Marks and Geometric Objects
Learn about different types of marks (geometric objects) in seaborn.objects. Create scatter plots, line plots, bar plots, and more. Choose appropriate marks for different data types and research questions.
- Understand different types of marks (geometric objects) available in seaborn.objects
- Create visualizations using Dot, Line, Bar, Area, and Band marks
- Choose appropriate marks for different data types and research questions
- Combine multiple marks in a single plot
- Understand when to use each type of visualization
- What types of marks are available in seaborn.objects?
- How do I choose the right mark for my data?
- When should I use dots vs. lines vs. bars?
- How can I combine multiple marks in one plot?
Understanding Marks
In the grammar of graphics, marks (also called geometric objects or “geoms”) are the visual elements that represent data points. Each mark type is designed to show different aspects of data:
- Dots (
so.Dot) - Individual data points - Lines (
so.Line) - Connections and trends over continuous data - Bars (
so.Bar) - Comparisons between categories or distributions - Area (
so.Area) - Cumulative values or filled regions - Band (
so.Band) - Ranges or confidence intervals - Dash (
so.Dash) - Range plots or error bars - Paths (
so.Path) - Connected points in order of appearance
Let’s explore each of these!
Setting Up
import seaborn as sns
import seaborn.objects as so
import pandas as pd
import numpy as np
# Load datasets
penguins = sns.load_dataset("penguins").dropna()
tips = sns.load_dataset("tips")Dots: Scatter Plots
We’ve already seen so.Dot() - it’s perfect for showing:
- Relationships between two continuous variables
- Individual observations
- Distributions of data points
# Basic scatter plot
(
so.Plot(
penguins,
x="flipper_length_mm",
y="body_mass_g",
color="species"
)
.add(so.Dot())
)When to Use Dots
- Exploring relationships between continuous variables
- Showing individual data points when sample size is moderate (< 1000)
- Comparing groups when you want to see all the data
- Checking for outliers or unusual patterns
Lines: Showing Trends
so.Line() connects data points with lines. This is ideal for:
- Time series data
- Continuous functions
- Trends over ordered categories
# First, let's create some time series data
# Imagine tracking monthly program enrollment
months = pd.date_range('2023-01-01', periods=12, freq='M')

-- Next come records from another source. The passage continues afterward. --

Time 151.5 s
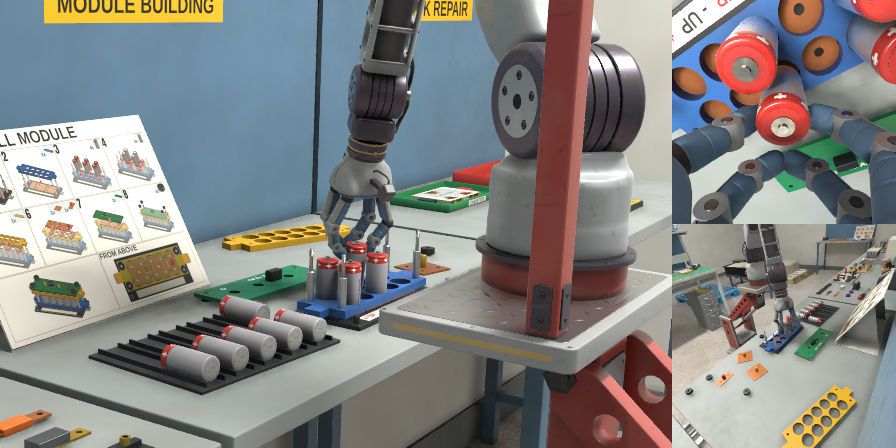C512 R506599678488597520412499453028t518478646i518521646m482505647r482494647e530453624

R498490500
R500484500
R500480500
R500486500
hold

enrollment_data = pd.DataFrame({
'month': months,
'enrolled': [120, 145, 162, 180, 195, 210, 235, 248, 265, 282, 295, 310],
'program': 'Microfinance Training'
})
(
so.Plot(enrollment_data, x="month", y="enrolled")
.add(so.Line())
)Lines with Markers
You can combine lines with dots to show both the trend and individual data points:
(
so.Plot(enrollment_data, x="month", y="enrolled")
.add(so.Line())
.add(so.Dot())
)Multiple Lines
Comparing trends across groups:
# Create data for multiple programs
months_extended = pd.date_range('2023-01-01', periods=12, freq='M')
multi_program_data = pd.DataFrame({
'month': list(months_extended) * 3,
'enrolled':
[120, 145, 162, 180, 195, 210, 235, 248, 265, 282, 295, 310] + # Program A
[80, 95, 102, 118, 135, 155, 168, 185, 198, 215, 228, 242] + # Program B
[200, 198, 205, 210, 218, 222, 235, 242, 255, 265, 278, 290], # Program C
'program': ['Microfinance'] * 12 + ['Agriculture'] * 12 + ['Education'] * 12
})
(
so.Plot(multi_program_data, x="month", y="enrolled", color="program")
.add(so.Line())
)- Time series: Data collected over time (days, months, years)

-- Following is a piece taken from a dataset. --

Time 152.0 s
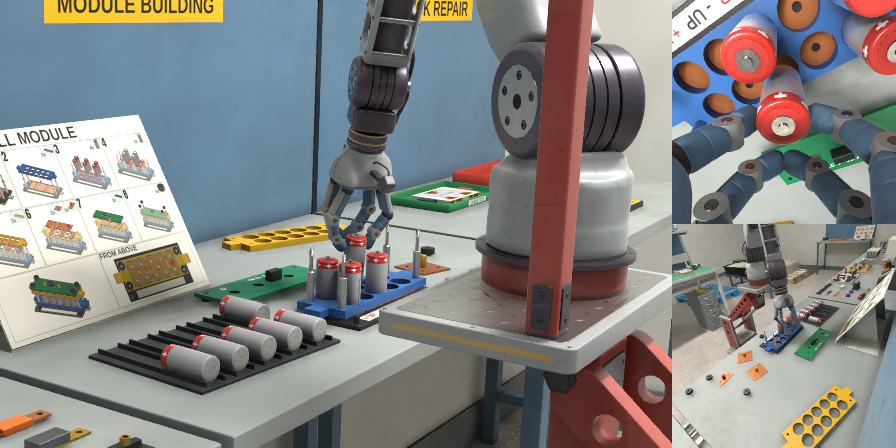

- Continuous trends: Showing how one variable changes with another
- Tracking change: Growth rates, cumulative totals, trajectories
- Comparing trends: Multiple lines for different groups
Avoid lines when:
- Data points aren’t ordered (use dots instead)
- You have many overlapping lines (consider faceting)
- The relationship isn’t continuous
Bars: Comparing Categories
so.Bar() creates bar plots, excellent for:
- Comparing categories
- Showing counts or frequencies
- Displaying aggregated values
# Average body mass by species
(
so.Plot(penguins, x="species", y="body_mass_g", color="species")
.add(so.Bar())
)Note: By default, so.Bar() aggregates data (usually by taking the mean).
Grouped Bar Charts
# Compare by both species and sex
penguins_complete = penguins.dropna(subset=['sex'])
(
so.Plot(penguins_complete, x="species", y="body_mass_g", color="sex")
.add(so.Bar())
)Horizontal Bars
Sometimes horizontal bars are clearer, especially with long category names:
# Create survey response data
survey_data = pd.DataFrame({
'response': [
'Strongly Agree',
'Agree',
'Neutral',
'Disagree',
'Strongly Disagree'
],
'count': [45, 78, 23, 12, 5]
})
(
so.Plot(survey_data, x="count", y="response")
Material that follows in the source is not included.